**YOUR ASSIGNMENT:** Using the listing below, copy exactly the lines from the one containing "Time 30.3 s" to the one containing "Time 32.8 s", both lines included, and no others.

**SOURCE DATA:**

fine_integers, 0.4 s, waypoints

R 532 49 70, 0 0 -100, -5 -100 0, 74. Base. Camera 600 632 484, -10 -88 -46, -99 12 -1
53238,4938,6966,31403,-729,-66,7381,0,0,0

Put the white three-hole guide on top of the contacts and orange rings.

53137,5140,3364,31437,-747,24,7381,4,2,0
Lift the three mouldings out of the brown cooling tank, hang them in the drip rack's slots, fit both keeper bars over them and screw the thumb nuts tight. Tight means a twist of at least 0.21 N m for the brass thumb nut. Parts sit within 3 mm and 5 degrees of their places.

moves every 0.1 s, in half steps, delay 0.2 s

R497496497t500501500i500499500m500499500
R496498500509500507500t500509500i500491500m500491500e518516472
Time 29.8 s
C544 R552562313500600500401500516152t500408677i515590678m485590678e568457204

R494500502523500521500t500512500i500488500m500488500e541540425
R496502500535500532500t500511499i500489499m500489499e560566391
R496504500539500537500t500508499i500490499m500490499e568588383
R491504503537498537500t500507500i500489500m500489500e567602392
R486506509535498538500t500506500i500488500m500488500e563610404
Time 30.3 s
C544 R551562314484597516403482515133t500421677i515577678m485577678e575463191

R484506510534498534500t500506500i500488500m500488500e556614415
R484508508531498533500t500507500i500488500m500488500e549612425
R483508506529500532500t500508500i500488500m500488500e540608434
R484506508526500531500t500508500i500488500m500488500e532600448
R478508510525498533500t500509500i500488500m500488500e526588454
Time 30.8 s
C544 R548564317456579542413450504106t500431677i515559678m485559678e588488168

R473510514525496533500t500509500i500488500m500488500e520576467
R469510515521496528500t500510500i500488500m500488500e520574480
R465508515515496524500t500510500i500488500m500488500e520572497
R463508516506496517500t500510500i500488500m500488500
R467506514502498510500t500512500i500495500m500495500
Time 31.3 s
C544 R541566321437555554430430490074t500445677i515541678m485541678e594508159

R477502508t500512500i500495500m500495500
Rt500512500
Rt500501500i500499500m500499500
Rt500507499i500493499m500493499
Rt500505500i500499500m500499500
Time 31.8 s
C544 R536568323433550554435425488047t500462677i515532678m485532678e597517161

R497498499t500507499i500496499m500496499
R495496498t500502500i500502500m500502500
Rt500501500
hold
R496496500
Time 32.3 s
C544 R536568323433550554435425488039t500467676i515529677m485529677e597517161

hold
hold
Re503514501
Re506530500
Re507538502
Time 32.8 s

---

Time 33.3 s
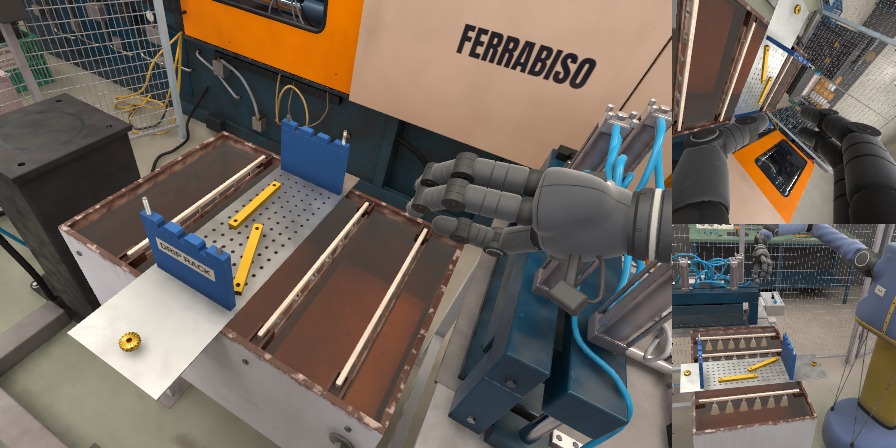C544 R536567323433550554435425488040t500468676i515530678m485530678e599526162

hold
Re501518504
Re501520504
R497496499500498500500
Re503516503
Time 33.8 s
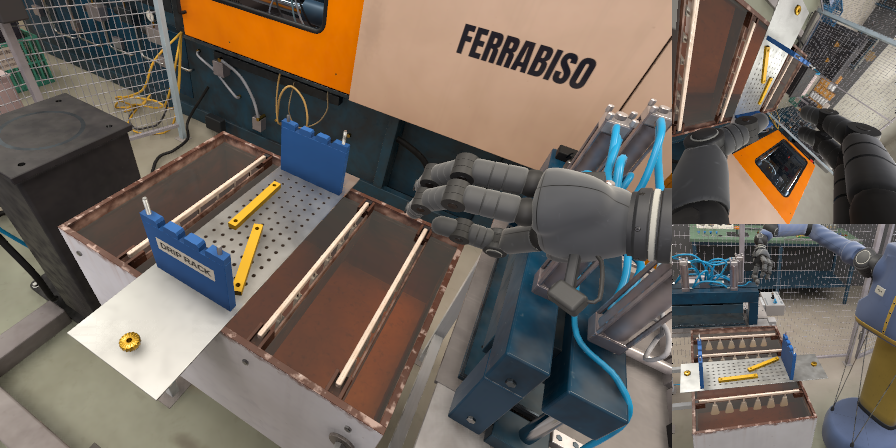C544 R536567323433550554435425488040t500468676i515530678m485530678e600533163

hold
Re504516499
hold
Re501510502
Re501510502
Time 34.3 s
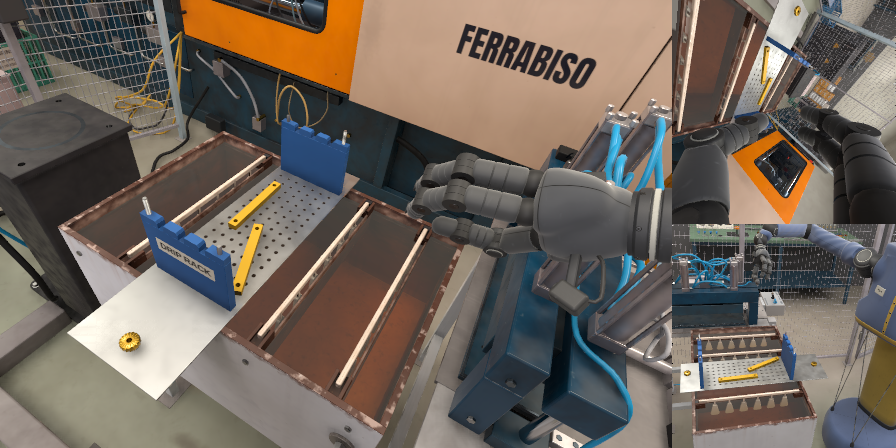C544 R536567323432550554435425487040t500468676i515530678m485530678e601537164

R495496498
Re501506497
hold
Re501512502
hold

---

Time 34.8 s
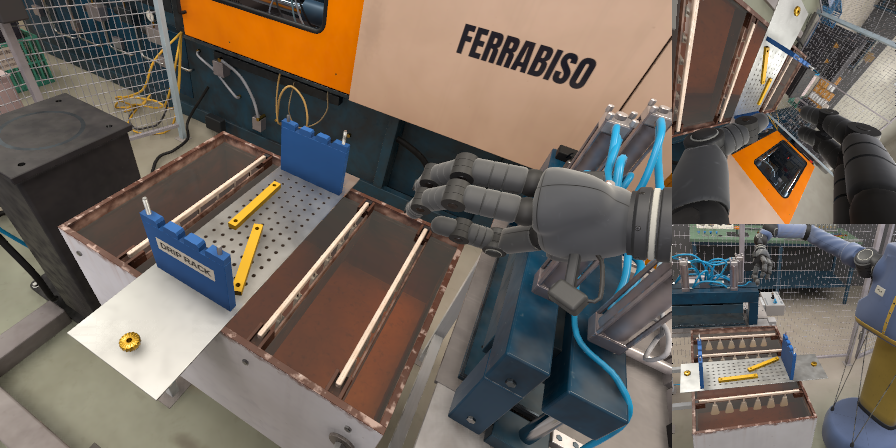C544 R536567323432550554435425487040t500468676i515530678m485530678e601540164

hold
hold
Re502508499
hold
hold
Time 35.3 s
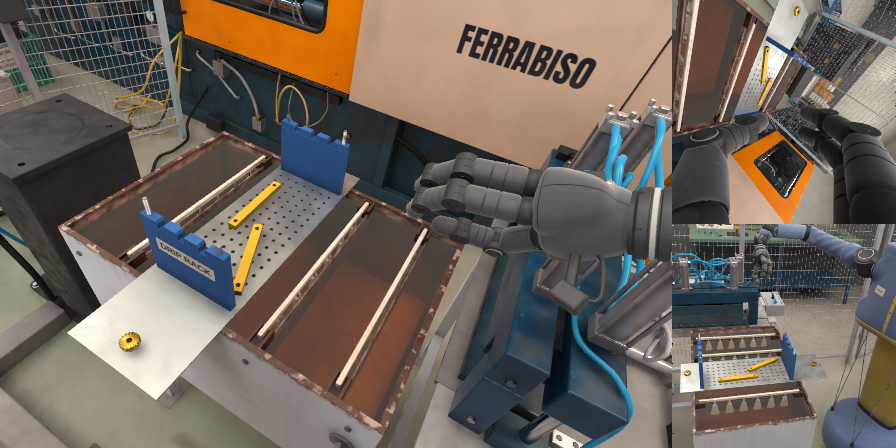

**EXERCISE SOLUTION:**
Time 30.3 s
C544 R551562314484597516403482515133t500421677i515577678m485577678e575463191

R484506510534498534500t500506500i500488500m500488500e556614415
R484508508531498533500t500507500i500488500m500488500e549612425
R483508506529500532500t500508500i500488500m500488500e540608434
R484506508526500531500t500508500i500488500m500488500e532600448
R478508510525498533500t500509500i500488500m500488500e526588454
Time 30.8 s
C544 R548564317456579542413450504106t500431677i515559678m485559678e588488168

R473510514525496533500t500509500i500488500m500488500e520576467
R469510515521496528500t500510500i500488500m500488500e520574480
R465508515515496524500t500510500i500488500m500488500e520572497
R463508516506496517500t500510500i500488500m500488500
R467506514502498510500t500512500i500495500m500495500
Time 31.3 s
C544 R541566321437555554430430490074t500445677i515541678m485541678e594508159

R477502508t500512500i500495500m500495500
Rt500512500
Rt500501500i500499500m500499500
Rt500507499i500493499m500493499
Rt500505500i500499500m500499500
Time 31.8 s
C544 R536568323433550554435425488047t500462677i515532678m485532678e597517161

R497498499t500507499i500496499m500496499
R495496498t500502500i500502500m500502500
Rt500501500
hold
R496496500
Time 32.3 s
C544 R536568323433550554435425488039t500467676i515529677m485529677e597517161

hold
hold
Re503514501
Re506530500
Re507538502
Time 32.8 s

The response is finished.